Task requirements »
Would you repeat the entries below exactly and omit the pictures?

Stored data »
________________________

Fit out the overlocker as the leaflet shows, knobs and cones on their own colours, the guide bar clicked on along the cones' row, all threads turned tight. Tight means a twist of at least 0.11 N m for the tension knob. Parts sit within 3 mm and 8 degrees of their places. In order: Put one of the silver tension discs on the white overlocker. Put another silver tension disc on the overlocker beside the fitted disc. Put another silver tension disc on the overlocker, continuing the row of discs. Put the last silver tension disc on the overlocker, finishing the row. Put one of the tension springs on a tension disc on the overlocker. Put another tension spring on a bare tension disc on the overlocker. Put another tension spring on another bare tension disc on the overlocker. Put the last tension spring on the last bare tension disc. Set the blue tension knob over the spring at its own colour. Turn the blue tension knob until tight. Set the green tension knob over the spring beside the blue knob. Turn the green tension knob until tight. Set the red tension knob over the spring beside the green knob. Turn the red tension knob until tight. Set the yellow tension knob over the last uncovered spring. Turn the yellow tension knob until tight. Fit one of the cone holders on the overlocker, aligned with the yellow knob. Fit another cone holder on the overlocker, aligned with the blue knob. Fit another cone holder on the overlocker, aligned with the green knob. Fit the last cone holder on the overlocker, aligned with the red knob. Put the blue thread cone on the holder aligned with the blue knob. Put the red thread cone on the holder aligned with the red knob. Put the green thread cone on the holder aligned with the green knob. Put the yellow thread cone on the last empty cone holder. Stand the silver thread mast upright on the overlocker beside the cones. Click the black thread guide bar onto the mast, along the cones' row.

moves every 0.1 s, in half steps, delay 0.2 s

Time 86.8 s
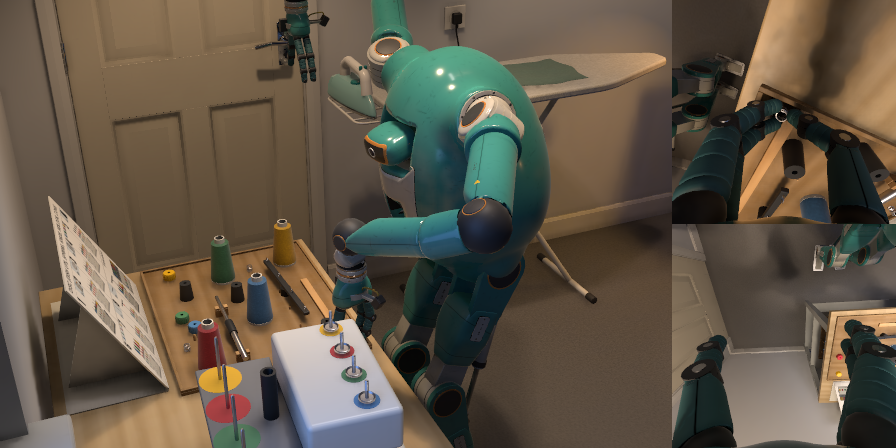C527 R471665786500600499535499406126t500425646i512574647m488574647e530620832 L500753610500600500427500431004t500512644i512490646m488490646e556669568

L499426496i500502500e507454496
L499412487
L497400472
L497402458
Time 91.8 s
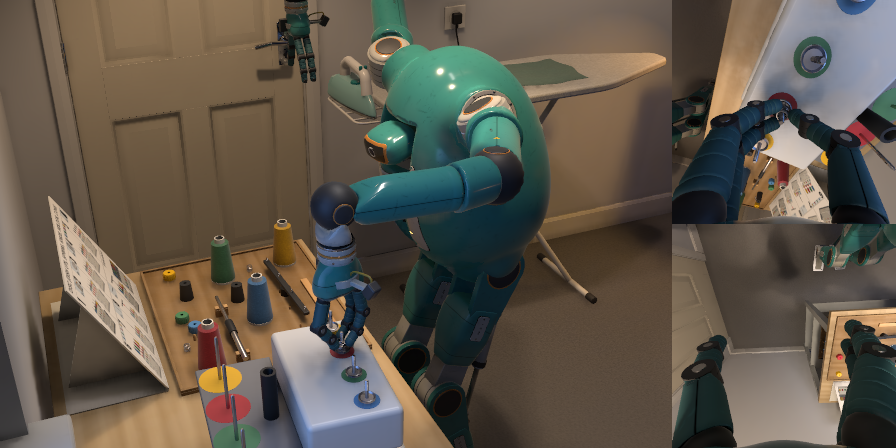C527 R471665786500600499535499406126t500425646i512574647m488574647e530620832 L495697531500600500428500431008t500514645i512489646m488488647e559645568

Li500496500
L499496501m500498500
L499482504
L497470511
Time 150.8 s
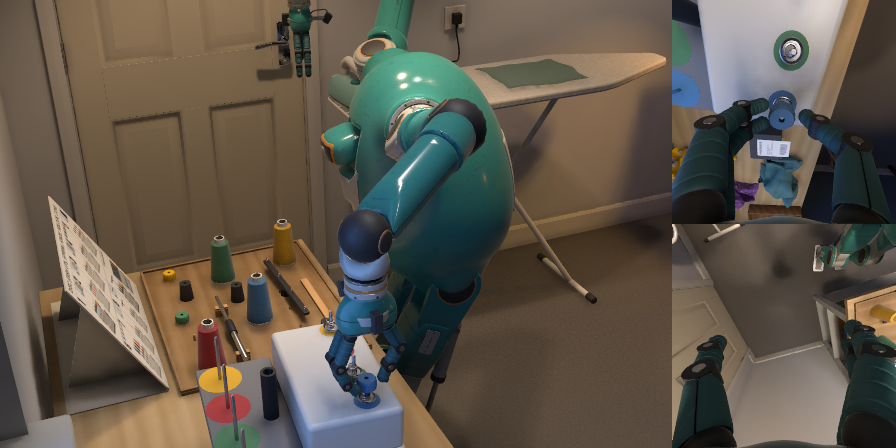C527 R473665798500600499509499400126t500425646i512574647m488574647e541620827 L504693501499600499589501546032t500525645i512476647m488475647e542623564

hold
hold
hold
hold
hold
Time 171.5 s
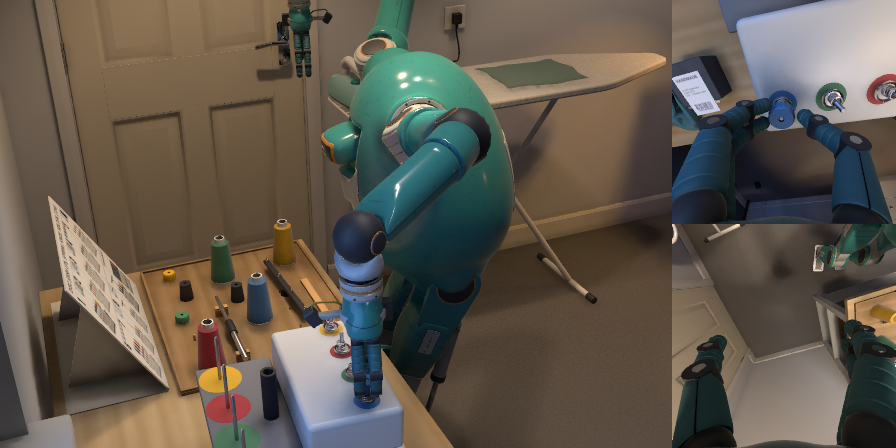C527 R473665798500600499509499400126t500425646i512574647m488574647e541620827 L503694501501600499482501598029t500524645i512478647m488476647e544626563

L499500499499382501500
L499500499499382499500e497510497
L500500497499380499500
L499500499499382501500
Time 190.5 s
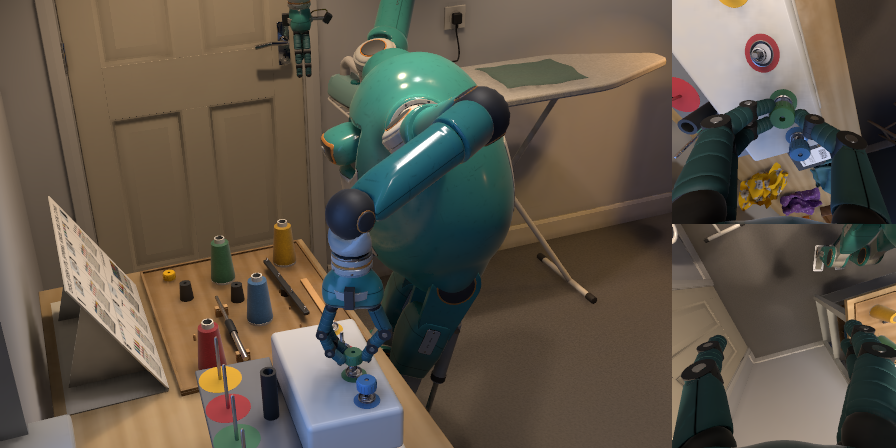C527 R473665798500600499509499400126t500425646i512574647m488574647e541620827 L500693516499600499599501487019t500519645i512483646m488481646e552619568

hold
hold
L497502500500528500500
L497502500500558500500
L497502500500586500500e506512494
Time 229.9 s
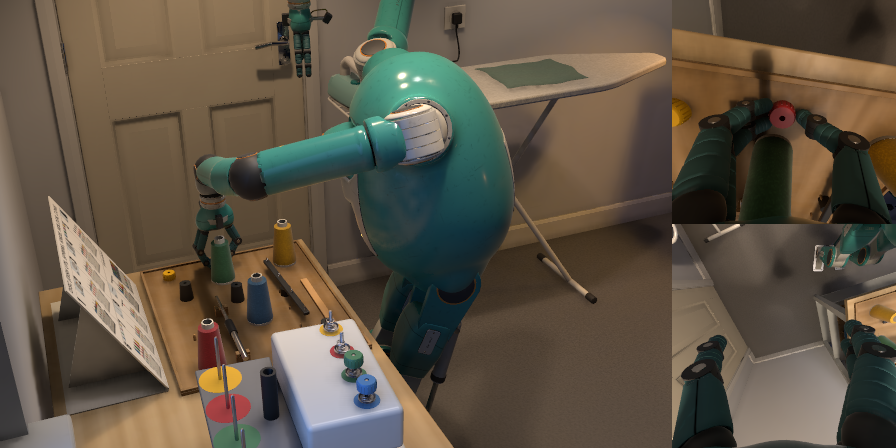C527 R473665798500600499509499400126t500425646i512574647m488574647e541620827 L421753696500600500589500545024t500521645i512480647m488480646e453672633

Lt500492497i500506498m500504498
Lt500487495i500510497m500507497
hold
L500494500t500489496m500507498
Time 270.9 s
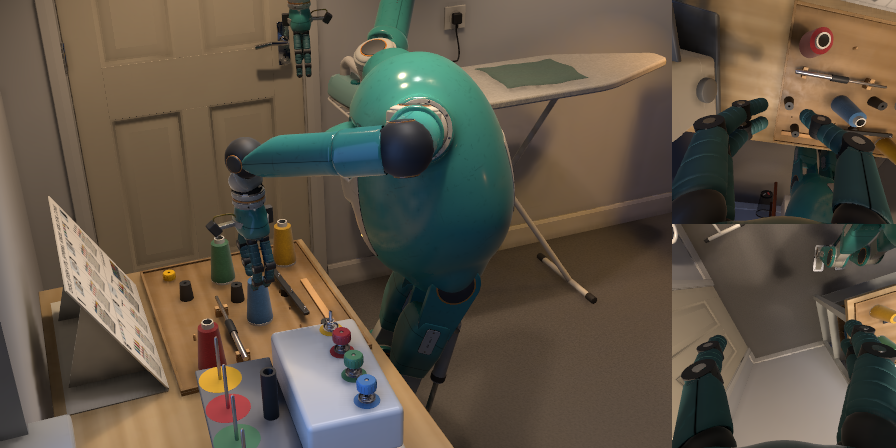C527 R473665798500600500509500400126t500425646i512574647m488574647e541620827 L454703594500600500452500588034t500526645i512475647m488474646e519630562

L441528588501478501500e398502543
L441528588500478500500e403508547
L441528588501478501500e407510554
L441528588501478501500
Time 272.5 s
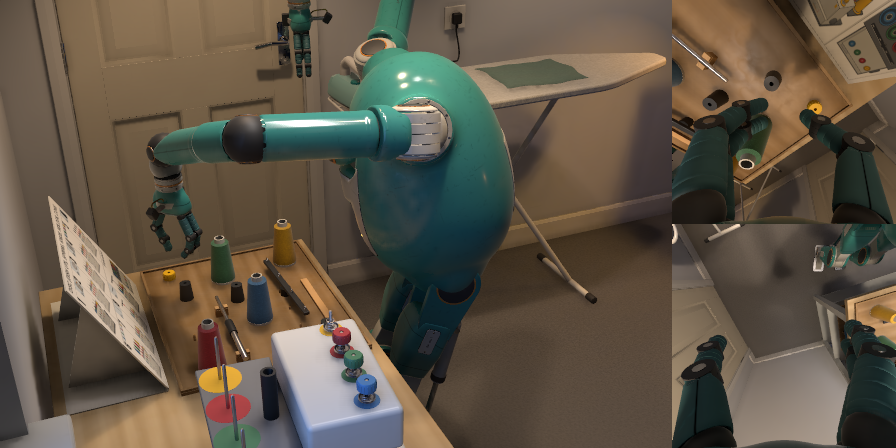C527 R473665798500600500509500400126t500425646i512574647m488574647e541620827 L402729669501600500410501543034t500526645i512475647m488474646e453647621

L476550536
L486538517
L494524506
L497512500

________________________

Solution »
Fit out the overlocker as the leaflet shows, knobs and cones on their own colours, the guide bar clicked on along the cones' row, all threads turned tight. Tight means a twist of at least 0.11 N m for the tension knob. Parts sit within 3 mm and 8 degrees of their places. In order: Put one of the silver tension discs on the white overlocker. Put another silver tension disc on the overlocker beside the fitted disc. Put another silver tension disc on the overlocker, continuing the row of discs. Put the last silver tension disc on the overlocker, finishing the row. Put one of the tension springs on a tension disc on the overlocker. Put another tension spring on a bare tension disc on the overlocker. Put another tension spring on another bare tension disc on the overlocker. Put the last tension spring on the last bare tension disc. Set the blue tension knob over the spring at its own colour. Turn the blue tension knob until tight. Set the green tension knob over the spring beside the blue knob. Turn the green tension knob until tight. Set the red tension knob over the spring beside the green knob. Turn the red tension knob until tight. Set the yellow tension knob over the last uncovered spring. Turn the yellow tension knob until tight. Fit one of the cone holders on the overlocker, aligned with the yellow knob. Fit another cone holder on the overlocker, aligned with the blue knob. Fit another cone holder on the overlocker, aligned with the green knob. Fit the last cone holder on the overlocker, aligned with the red knob. Put the blue thread cone on the holder aligned with the blue knob. Put the red thread cone on the holder aligned with the red knob. Put the green thread cone on the holder aligned with the green knob. Put the yellow thread cone on the last empty cone holder. Stand the silver thread mast upright on the overlocker beside the cones. Click the black thread guide bar onto the mast, along the cones' row.

moves every 0.1 s, in half steps, delay 0.2 s

Time 86.8 s
C527 R471665786500600499535499406126t500425646i512574647m488574647e530620832 L500753610500600500427500431004t500512644i512490646m488490646e556669568

L499426496i500502500e507454496
L499412487
L497400472
L497402458
Time 91.8 s
C527 R471665786500600499535499406126t500425646i512574647m488574647e530620832 L495697531500600500428500431008t500514645i512489646m488488647e559645568

Li500496500
L499496501m500498500
L499482504
L497470511
Time 150.8 s
C527 R473665798500600499509499400126t500425646i512574647m488574647e541620827 L504693501499600499589501546032t500525645i512476647m488475647e542623564

hold
hold
hold
hold
hold
Time 171.5 s
C527 R473665798500600499509499400126t500425646i512574647m488574647e541620827 L503694501501600499482501598029t500524645i512478647m488476647e544626563

L499500499499382501500
L499500499499382499500e497510497
L500500497499380499500
L499500499499382501500
Time 190.5 s
C527 R473665798500600499509499400126t500425646i512574647m488574647e541620827 L500693516499600499599501487019t500519645i512483646m488481646e552619568

hold
hold
L497502500500528500500
L497502500500558500500
L497502500500586500500e506512494
Time 229.9 s
C527 R473665798500600499509499400126t500425646i512574647m488574647e541620827 L421753696500600500589500545024t500521645i512480647m488480646e453672633

Lt500492497i500506498m500504498
Lt500487495i500510497m500507497
hold
L500494500t500489496m500507498
Time 270.9 s
C527 R473665798500600500509500400126t500425646i512574647m488574647e541620827 L454703594500600500452500588034t500526645i512475647m488474646e519630562

L441528588501478501500e398502543
L441528588500478500500e403508547
L441528588501478501500e407510554
L441528588501478501500
Time 272.5 s
C527 R473665798500600500509500400126t500425646i512574647m488574647e541620827 L402729669501600500410501543034t500526645i512475647m488474646e453647621

L476550536
L486538517
L494524506
L497512500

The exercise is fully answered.